“Oh,” said Lot Gordon, weakly, in his hoarse voice, “the hardest thing in the whole world for Love to bruise himself against is the tender heart of a woman, when 'tis not inclined his way.”
“Good-bye,” said Madelon, and shut the door behind her fiercely. That last speech of Lot's, which, like many of his speeches, seemed to her no human vernacular, added terror to her aversion of him. “He's more like a book than a man,” she had often thought, and the fancy seized her now that the great leather-bound book upon his knees, and all those leather-bound books against his walls, had somehow possessed him with an uncanny life of their own.
And she may have been in a measure right, for Lot Gordon, during his whole life, had dealt indirectly with human hearts through their translations in his beloved books rather than with the beating hearts of men and women around him. Still, although he spoke like one who learns a language from books instead of the familiar converse of people, and his thoughts clothed themselves in images which those about him disdained and threw off as impeding their hard race of life, poor Lot Gordon's heart beat in time with the hearts of his kind.
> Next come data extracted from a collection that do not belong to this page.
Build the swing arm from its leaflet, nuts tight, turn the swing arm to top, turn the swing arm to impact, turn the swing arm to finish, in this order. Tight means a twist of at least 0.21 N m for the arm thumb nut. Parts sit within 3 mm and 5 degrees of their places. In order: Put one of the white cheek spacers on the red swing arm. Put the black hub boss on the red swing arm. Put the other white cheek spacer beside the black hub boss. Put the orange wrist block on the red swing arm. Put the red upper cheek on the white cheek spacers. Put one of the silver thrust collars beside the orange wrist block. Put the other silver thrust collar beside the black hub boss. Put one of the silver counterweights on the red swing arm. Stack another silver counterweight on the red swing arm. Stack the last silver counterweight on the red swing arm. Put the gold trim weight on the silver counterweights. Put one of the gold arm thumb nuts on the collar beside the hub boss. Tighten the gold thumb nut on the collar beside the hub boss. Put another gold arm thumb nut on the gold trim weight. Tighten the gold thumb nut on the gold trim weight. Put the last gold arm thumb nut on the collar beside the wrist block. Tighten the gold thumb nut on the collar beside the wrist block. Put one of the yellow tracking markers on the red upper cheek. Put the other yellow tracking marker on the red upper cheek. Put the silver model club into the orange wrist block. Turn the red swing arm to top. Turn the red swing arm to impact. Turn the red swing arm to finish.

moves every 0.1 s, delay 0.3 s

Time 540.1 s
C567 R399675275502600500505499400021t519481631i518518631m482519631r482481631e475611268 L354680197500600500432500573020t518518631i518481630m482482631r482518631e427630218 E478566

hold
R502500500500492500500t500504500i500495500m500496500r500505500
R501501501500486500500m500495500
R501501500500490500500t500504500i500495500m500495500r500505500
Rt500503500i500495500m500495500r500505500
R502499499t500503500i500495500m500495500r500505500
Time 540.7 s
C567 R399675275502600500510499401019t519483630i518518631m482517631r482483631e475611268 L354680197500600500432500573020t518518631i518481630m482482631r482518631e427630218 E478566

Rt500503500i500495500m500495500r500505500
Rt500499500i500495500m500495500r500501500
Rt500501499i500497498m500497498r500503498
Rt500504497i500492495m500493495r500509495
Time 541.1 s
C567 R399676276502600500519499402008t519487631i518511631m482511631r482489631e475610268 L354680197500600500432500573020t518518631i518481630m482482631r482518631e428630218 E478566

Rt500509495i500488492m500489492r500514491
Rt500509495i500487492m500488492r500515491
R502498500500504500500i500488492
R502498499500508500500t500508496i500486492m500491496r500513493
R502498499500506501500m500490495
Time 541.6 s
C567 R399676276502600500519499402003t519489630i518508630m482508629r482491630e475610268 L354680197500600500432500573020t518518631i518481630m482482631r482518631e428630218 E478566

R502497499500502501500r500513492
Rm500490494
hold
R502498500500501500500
But that Madelon could not know because hers was so set against it.
She hurried out of the house and the yard, dreading again lest she should encounter Burr. But her haste was of no avail, for he came straight down his opposite terraces, and met her when she reached the road.
She would have pushed past then, but he stood squarely before her. “Madelon, can't I speak with you a minute?” he pleaded. Madelon saw, without seeming to look, that Burr's handsome face was white as death and haggard.
“Are you sick?” she asked, suddenly. “Why do you look so? What is the matter with you?” and she put a half-bitter, half-anxiously compassionate weight upon the you.
“I believe I am going mad,” Burr groaned, with the quick grasp of a man at the pity of the woman he loves. “Oh, Madelon!” He held out his hands towards her like a child, but she stood back from him, and looked straight at him with sharp questioning in her eyes.
“Do you mean—” she began; then stopped, and questioned him with her eyes again. She was seized with the belief, which filled her at once with agony and an impulse of fierce protection like that of a mother defending her young with her own wounded bosom, that Burr had had a falling out with Dorothy.
“Oh, Madelon!” Burr said again, and then he could say no more for very shame and honor. He had run out, indeed, in a half-frenzy.
“She shall not play you false!” Madelon cried out. “Dorothy Fair shall keep her word with you.”